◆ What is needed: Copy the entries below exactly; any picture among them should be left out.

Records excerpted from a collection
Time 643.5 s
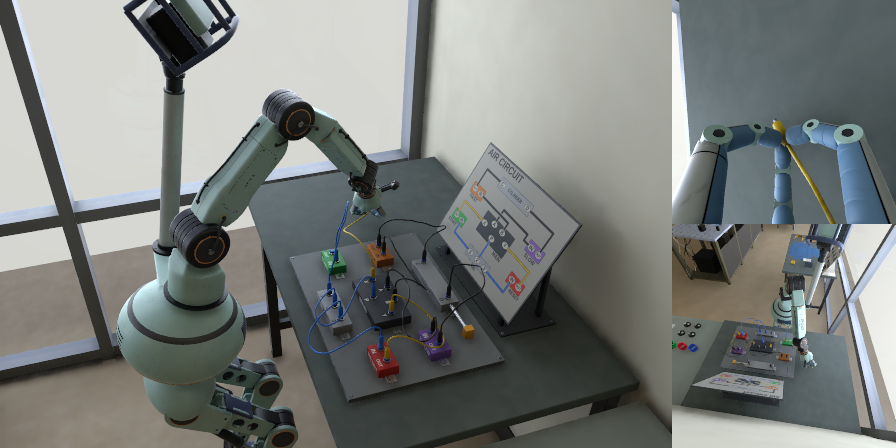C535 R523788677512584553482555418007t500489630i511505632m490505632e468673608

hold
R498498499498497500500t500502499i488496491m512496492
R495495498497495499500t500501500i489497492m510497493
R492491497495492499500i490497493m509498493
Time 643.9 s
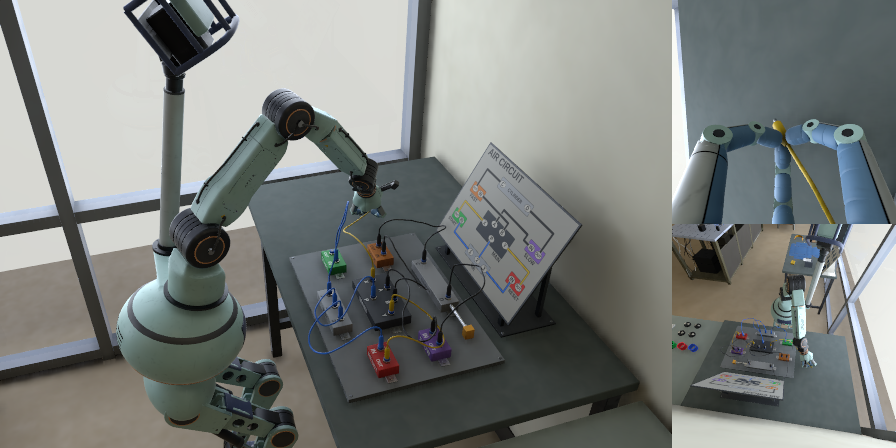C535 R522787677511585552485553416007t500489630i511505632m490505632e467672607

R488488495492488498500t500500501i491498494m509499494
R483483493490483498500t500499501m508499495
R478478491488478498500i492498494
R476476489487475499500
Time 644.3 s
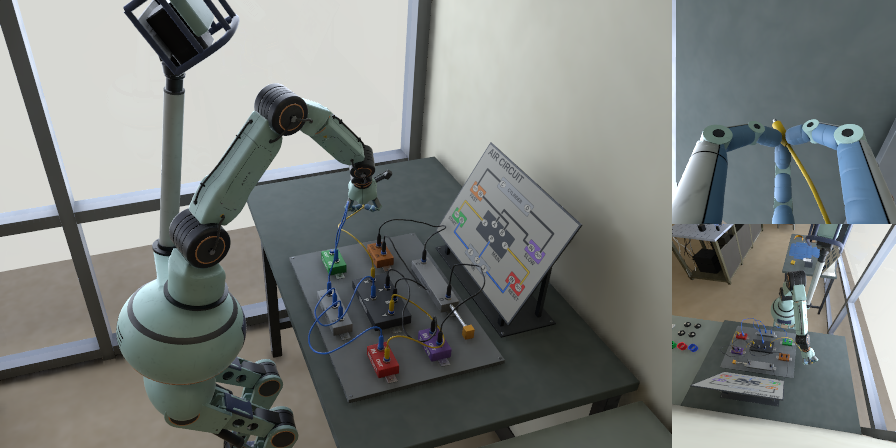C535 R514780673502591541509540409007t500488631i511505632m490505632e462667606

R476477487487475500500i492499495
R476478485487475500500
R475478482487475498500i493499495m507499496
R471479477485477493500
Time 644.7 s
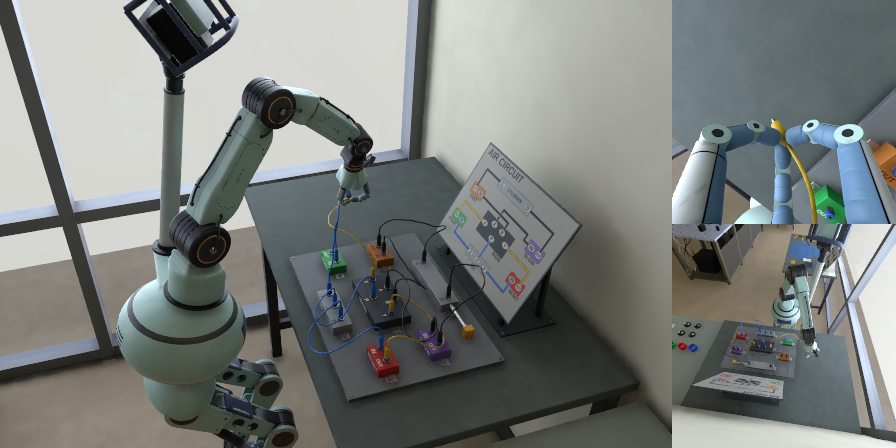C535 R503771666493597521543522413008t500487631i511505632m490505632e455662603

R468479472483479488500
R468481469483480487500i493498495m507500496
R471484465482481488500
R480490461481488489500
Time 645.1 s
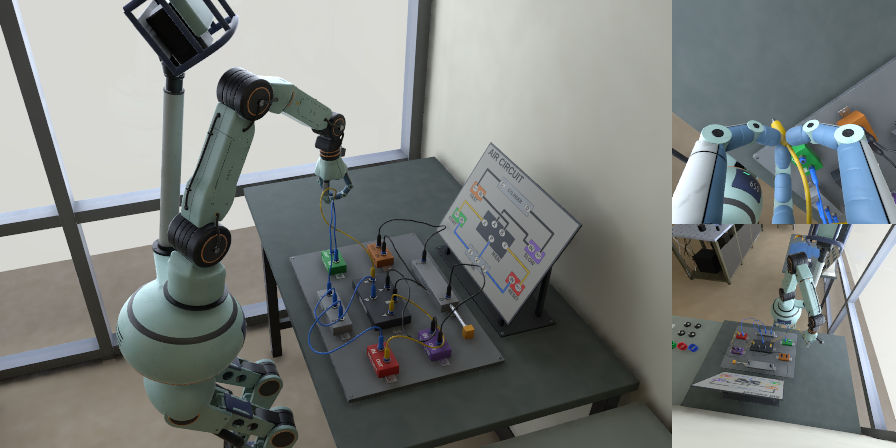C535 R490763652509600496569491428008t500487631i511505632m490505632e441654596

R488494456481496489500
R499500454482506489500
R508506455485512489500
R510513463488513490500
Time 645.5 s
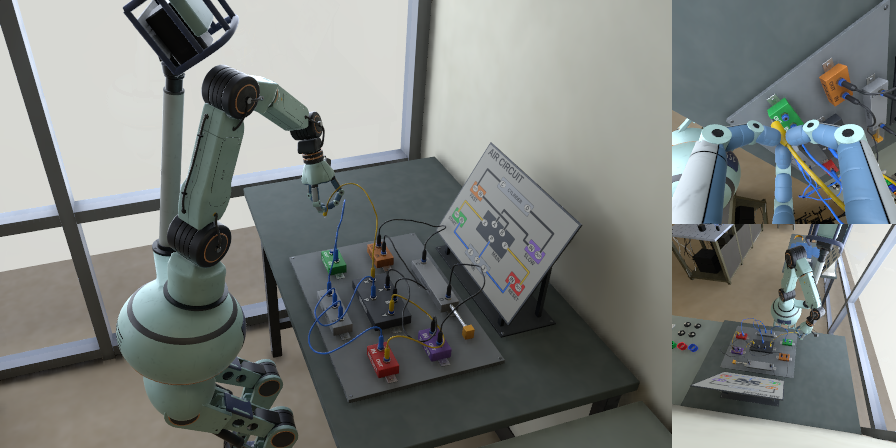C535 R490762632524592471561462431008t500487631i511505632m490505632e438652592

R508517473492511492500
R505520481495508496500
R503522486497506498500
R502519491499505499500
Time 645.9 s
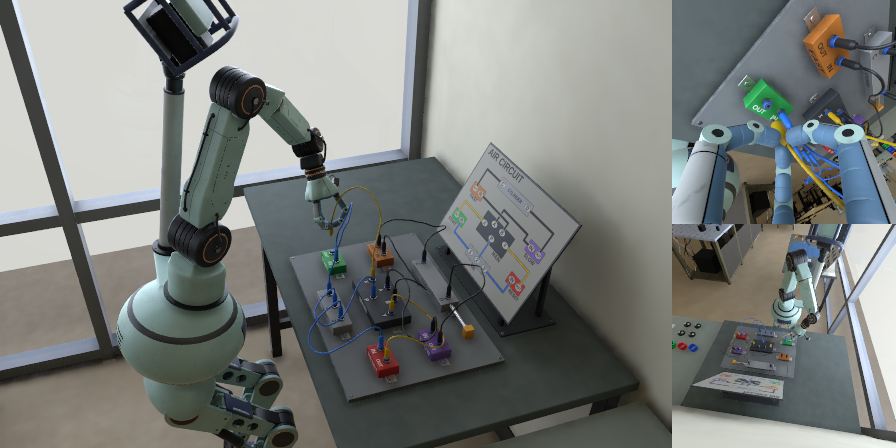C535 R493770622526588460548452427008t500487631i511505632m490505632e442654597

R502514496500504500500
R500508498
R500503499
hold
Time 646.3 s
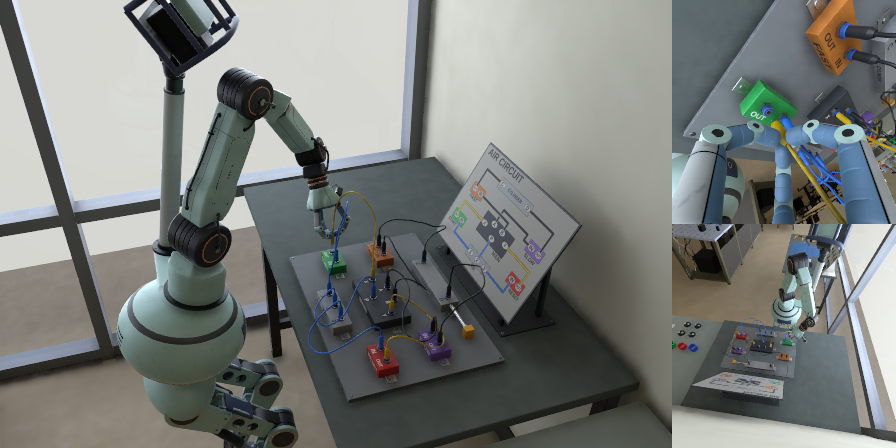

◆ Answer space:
Time 643.5 s
C535 R523788677512584553482555418007t500489630i511505632m490505632e468673608

hold
R498498499498497500500t500502499i488496491m512496492
R495495498497495499500t500501500i489497492m510497493
R492491497495492499500i490497493m509498493
Time 643.9 s
C535 R522787677511585552485553416007t500489630i511505632m490505632e467672607

R488488495492488498500t500500501i491498494m509499494
R483483493490483498500t500499501m508499495
R478478491488478498500i492498494
R476476489487475499500
Time 644.3 s
C535 R514780673502591541509540409007t500488631i511505632m490505632e462667606

R476477487487475500500i492499495
R476478485487475500500
R475478482487475498500i493499495m507499496
R471479477485477493500
Time 644.7 s
C535 R503771666493597521543522413008t500487631i511505632m490505632e455662603

R468479472483479488500
R468481469483480487500i493498495m507500496
R471484465482481488500
R480490461481488489500
Time 645.1 s
C535 R490763652509600496569491428008t500487631i511505632m490505632e441654596

R488494456481496489500
R499500454482506489500
R508506455485512489500
R510513463488513490500
Time 645.5 s
C535 R490762632524592471561462431008t500487631i511505632m490505632e438652592

R508517473492511492500
R505520481495508496500
R503522486497506498500
R502519491499505499500
Time 645.9 s
C535 R493770622526588460548452427008t500487631i511505632m490505632e442654597

R502514496500504500500
R500508498
R500503499
hold
Time 646.3 s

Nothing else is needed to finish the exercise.